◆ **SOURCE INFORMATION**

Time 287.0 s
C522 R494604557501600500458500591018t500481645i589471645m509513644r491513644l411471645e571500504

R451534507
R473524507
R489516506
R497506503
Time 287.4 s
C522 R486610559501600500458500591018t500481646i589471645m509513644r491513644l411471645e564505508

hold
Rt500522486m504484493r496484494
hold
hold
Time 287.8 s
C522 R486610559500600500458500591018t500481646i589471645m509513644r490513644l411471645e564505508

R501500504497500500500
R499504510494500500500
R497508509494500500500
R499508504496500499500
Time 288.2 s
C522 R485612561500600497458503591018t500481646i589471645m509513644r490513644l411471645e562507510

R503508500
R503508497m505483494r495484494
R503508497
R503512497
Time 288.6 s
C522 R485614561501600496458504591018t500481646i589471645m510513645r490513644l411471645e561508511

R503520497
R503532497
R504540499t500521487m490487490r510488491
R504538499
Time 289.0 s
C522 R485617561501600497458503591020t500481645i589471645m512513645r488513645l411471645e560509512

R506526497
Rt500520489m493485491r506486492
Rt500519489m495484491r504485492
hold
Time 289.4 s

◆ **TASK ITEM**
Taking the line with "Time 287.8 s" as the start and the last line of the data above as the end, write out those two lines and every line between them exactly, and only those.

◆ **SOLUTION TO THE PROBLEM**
Time 287.8 s
C522 R486610559500600500458500591018t500481646i589471645m509513644r490513644l411471645e564505508

R501500504497500500500
R499504510494500500500
R497508509494500500500
R499508504496500499500
Time 288.2 s
C522 R485612561500600497458503591018t500481646i589471645m509513644r490513644l411471645e562507510

R503508500
R503508497m505483494r495484494
R503508497
R503512497
Time 288.6 s
C522 R485614561501600496458504591018t500481646i589471645m510513645r490513644l411471645e561508511

R503520497
R503532497
R504540499t500521487m490487490r510488491
R504538499
Time 289.0 s
C522 R485617561501600497458503591020t500481645i589471645m512513645r488513645l411471645e560509512

R506526497
Rt500520489m493485491r506486492
Rt500519489m495484491r504485492
hold
Time 289.4 s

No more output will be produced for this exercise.